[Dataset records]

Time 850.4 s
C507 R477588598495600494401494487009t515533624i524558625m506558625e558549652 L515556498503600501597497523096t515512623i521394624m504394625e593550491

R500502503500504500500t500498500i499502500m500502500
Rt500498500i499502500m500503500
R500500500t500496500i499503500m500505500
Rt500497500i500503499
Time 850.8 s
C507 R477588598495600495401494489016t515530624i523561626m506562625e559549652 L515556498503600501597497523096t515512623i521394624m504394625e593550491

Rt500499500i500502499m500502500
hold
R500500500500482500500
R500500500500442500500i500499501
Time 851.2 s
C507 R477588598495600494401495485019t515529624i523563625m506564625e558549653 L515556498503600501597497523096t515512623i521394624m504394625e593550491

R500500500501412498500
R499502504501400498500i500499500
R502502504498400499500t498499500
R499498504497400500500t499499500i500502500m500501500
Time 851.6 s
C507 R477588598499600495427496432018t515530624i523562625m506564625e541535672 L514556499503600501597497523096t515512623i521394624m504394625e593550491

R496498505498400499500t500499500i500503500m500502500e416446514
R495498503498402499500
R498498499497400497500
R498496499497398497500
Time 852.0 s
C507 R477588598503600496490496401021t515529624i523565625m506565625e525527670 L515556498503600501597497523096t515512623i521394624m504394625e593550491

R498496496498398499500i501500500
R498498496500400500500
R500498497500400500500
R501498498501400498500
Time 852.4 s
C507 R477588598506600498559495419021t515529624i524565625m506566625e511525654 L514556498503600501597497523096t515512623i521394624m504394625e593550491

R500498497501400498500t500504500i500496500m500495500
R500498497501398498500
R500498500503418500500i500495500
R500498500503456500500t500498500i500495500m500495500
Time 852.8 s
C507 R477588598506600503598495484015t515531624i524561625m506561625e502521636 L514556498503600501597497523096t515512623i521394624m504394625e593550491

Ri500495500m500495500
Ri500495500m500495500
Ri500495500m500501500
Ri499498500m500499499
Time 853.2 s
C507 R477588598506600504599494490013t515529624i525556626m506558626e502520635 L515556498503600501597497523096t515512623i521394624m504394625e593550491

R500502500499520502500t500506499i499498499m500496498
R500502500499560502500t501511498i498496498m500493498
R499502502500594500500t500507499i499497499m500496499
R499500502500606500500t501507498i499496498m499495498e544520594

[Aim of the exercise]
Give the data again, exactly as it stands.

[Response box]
Time 850.4 s
C507 R477588598495600494401494487009t515533624i524558625m506558625e558549652 L515556498503600501597497523096t515512623i521394624m504394625e593550491

R500502503500504500500t500498500i499502500m500502500
Rt500498500i499502500m500503500
R500500500t500496500i499503500m500505500
Rt500497500i500503499
Time 850.8 s
C507 R477588598495600495401494489016t515530624i523561626m506562625e559549652 L515556498503600501597497523096t515512623i521394624m504394625e593550491

Rt500499500i500502499m500502500
hold
R500500500500482500500
R500500500500442500500i500499501
Time 851.2 s
C507 R477588598495600494401495485019t515529624i523563625m506564625e558549653 L515556498503600501597497523096t515512623i521394624m504394625e593550491

R500500500501412498500
R499502504501400498500i500499500
R502502504498400499500t498499500
R499498504497400500500t499499500i500502500m500501500
Time 851.6 s
C507 R477588598499600495427496432018t515530624i523562625m506564625e541535672 L514556499503600501597497523096t515512623i521394624m504394625e593550491

R496498505498400499500t500499500i500503500m500502500e416446514
R495498503498402499500
R498498499497400497500
R498496499497398497500
Time 852.0 s
C507 R477588598503600496490496401021t515529624i523565625m506565625e525527670 L515556498503600501597497523096t515512623i521394624m504394625e593550491

R498496496498398499500i501500500
R498498496500400500500
R500498497500400500500
R501498498501400498500
Time 852.4 s
C507 R477588598506600498559495419021t515529624i524565625m506566625e511525654 L514556498503600501597497523096t515512623i521394624m504394625e593550491

R500498497501400498500t500504500i500496500m500495500
R500498497501398498500
R500498500503418500500i500495500
R500498500503456500500t500498500i500495500m500495500
Time 852.8 s
C507 R477588598506600503598495484015t515531624i524561625m506561625e502521636 L514556498503600501597497523096t515512623i521394624m504394625e593550491

Ri500495500m500495500
Ri500495500m500495500
Ri500495500m500501500
Ri499498500m500499499
Time 853.2 s
C507 R477588598506600504599494490013t515529624i525556626m506558626e502520635 L515556498503600501597497523096t515512623i521394624m504394625e593550491

R500502500499520502500t500506499i499498499m500496498
R500502500499560502500t501511498i498496498m500493498
R499502502500594500500t500507499i499497499m500496499
R499500502500606500500t501507498i499496498m499495498e544520594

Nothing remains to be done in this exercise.